Dix ans, ça commençait à faire long, et certains croyaient lire implicitement dans cette parenthèse, une séparation. Mais les revoilà. « Il était temps de répondre à la question "pause ou pas pause?" C’était le moment,» a expliqué le chanteur Gaétan Roussel à 20 Minutes. Mais lorsque cette éventualité s’est posée à eux à la suite d’une reformation du groupe pour Alcaline sur France 2 en janvier 2014, l’unanimité ne l’a pas remporté.

« Lors de ce processus de réflexion, on s’est rendu compte qu’on était plutôt trois à aller dans une même direction, et pas quatre », confie Arnaud Samuel, le violoniste. « Ça s’est fait comme ça, comme ça arrive dans pas mal d’histoires de groupe, ou de couple. Et ça a bien sûr été douloureux et triste ». Mais pas au point de baisser les bras.

Anomalie à trois têtes

« Anomalie, ça peut faire allusion aux accidents de parcours dans la vie. Se retrouver à trois, c’est une contrainte, un accident, mais aussi un nouveau point de départ », analyse-t-il. Pensé et conçu entre Paris, Berlin, Brighton et les Alpilles, ce 4e album accueille des nouveautés mélodiques - électro notamment, afin de combler le vide du batteur —, tout en gardant les éléments originels qui ont fait le succès de Louise Attaque : ritournelles, violon effréné et la voix si reconnaissable de Gaétan Roussel.

« On s’est poussé les uns les autres à ne pas reproduire la même chose qu’avant, même s’il reste nos propres identités et l’ADN du groupe. Mais on a essayé de faire en sorte de ne pas s’appuyer sur le passé », explique le violoniste. De ce quatrième album, se dégagent au final un sentiment d’urgence et une forte mélancolie. « Nous l’avons écrit en 2015, ça c’est sûr », admet Gaétan Roussel, faisant allusion aux événements tragiques.

Un petit tour et puis s’en vont ?

« Toutes les pages, un jour ou l’autre, se tournent », clame le chanteur dans Un peu de patience, « il fallait que je te le dise, je vais m’en aller doucement, faut qu’on arrête, on s’épuise, faut qu’on se sauve à présent », déclare-t-il dans Du grand banditisme.

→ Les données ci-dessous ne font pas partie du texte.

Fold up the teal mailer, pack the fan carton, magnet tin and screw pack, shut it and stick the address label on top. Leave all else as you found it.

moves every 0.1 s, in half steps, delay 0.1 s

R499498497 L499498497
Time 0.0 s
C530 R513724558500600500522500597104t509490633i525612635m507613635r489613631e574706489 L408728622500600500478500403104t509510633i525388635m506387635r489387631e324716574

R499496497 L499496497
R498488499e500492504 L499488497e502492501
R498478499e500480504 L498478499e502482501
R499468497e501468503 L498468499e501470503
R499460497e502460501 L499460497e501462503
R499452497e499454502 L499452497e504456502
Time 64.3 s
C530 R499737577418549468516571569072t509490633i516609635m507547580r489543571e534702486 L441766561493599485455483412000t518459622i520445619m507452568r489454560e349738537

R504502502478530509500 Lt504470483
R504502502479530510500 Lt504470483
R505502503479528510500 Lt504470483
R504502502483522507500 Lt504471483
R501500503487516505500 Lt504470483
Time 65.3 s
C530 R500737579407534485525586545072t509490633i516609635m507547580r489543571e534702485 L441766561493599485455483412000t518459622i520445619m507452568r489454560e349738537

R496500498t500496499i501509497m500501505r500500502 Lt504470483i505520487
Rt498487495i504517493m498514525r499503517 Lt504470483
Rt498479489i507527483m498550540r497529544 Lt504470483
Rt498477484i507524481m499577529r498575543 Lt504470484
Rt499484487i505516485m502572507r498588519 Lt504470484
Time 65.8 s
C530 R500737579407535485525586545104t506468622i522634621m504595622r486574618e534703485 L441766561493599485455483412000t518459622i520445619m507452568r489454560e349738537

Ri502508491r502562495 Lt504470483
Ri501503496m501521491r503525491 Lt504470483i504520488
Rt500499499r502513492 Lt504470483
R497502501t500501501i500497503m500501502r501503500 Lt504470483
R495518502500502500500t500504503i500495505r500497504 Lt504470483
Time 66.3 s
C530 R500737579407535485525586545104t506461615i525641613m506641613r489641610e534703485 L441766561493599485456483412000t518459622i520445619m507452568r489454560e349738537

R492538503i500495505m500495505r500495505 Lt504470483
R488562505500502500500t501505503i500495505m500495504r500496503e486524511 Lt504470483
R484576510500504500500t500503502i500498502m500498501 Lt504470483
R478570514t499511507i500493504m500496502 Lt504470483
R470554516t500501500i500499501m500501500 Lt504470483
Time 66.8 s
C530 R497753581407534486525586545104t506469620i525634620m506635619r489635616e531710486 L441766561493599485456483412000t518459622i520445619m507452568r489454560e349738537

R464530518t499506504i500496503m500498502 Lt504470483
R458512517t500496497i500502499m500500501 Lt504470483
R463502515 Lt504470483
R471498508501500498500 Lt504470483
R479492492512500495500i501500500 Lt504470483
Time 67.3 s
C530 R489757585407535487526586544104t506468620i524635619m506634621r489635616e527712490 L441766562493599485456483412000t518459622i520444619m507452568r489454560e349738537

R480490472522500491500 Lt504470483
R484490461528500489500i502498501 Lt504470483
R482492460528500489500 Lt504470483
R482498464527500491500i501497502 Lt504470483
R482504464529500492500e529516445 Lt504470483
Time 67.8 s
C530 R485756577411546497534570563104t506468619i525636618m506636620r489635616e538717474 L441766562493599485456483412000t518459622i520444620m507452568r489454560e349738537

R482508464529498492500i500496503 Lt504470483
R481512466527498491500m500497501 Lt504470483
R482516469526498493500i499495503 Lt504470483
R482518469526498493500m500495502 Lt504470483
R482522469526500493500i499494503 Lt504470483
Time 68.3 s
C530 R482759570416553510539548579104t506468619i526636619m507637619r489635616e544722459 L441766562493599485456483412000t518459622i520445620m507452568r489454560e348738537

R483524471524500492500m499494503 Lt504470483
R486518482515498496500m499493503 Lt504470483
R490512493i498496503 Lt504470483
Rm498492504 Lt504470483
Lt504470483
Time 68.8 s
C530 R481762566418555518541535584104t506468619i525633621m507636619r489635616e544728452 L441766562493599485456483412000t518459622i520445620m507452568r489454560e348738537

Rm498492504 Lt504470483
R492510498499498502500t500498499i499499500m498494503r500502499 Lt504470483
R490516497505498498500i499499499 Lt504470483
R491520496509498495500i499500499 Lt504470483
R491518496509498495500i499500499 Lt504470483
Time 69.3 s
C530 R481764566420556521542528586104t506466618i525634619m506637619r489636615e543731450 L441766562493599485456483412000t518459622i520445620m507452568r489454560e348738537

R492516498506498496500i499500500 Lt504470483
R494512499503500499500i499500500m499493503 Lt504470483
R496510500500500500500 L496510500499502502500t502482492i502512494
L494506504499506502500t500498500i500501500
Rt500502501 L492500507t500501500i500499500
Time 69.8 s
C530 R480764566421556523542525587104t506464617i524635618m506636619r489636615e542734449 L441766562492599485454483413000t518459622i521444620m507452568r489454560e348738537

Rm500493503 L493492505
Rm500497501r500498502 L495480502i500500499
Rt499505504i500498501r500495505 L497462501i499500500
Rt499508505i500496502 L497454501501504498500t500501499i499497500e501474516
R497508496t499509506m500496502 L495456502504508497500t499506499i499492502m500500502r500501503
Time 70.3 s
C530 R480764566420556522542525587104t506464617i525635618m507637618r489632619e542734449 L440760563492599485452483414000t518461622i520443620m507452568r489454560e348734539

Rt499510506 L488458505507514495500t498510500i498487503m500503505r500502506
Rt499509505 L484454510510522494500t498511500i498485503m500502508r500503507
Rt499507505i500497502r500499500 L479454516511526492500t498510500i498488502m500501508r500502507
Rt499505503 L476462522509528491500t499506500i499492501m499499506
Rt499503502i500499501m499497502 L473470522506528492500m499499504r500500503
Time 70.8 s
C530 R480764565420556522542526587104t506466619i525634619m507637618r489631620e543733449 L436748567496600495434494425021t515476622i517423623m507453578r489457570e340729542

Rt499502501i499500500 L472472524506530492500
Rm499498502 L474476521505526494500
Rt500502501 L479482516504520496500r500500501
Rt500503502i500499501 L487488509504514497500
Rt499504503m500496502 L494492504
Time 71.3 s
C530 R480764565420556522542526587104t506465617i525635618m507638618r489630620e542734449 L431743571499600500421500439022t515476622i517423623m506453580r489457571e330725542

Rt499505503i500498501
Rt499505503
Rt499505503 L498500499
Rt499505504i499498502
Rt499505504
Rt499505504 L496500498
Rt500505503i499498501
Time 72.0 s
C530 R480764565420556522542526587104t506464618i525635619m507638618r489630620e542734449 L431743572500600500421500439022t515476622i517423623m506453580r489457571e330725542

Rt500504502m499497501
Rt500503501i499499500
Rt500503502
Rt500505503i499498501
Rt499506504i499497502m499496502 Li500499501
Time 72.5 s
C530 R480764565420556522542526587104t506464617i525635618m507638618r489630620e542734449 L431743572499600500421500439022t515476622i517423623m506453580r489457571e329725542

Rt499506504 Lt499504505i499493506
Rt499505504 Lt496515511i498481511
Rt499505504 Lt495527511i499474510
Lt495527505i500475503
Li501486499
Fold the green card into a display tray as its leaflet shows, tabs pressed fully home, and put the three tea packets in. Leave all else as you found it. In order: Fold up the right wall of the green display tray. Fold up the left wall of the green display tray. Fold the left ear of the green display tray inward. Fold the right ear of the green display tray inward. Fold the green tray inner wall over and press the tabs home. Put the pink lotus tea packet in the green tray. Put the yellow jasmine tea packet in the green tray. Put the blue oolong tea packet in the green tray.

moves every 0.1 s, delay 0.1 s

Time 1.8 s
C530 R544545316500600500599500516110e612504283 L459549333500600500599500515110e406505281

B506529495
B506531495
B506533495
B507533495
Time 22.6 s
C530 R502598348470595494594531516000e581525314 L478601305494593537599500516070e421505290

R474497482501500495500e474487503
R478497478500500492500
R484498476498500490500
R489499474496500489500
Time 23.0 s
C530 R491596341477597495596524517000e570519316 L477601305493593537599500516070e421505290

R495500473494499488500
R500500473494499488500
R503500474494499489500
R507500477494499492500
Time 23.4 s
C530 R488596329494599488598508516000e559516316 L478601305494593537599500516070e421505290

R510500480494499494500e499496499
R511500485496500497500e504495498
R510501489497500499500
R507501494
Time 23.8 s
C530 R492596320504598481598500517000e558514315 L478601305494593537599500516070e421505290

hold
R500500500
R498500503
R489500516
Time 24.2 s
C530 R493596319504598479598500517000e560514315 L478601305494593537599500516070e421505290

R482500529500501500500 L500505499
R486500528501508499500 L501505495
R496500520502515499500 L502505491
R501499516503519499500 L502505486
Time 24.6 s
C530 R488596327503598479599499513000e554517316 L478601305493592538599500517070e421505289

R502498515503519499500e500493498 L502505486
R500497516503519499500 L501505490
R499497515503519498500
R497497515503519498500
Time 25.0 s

Un dernier album avant de tirer sa révérence ? « Un jour ou l’autre, oui », plaisante-t-il en préservant le mystère. Mais visiblement pas maintenant. Car avec la sortie d’Anomalie, l’heure est aussi à la scène. A partir du 27 février, Louise Attaque part en tournée à travers la France et renoue avec le live qui lui est si cher. « A chaque construction d’album on s’imagine sur scène », explique Arnaud Samuel, « ça a toujours été notre but ». Et au vu du nombre de concerts déjà complets, les fans semblent avoir accepté illico leur invitation.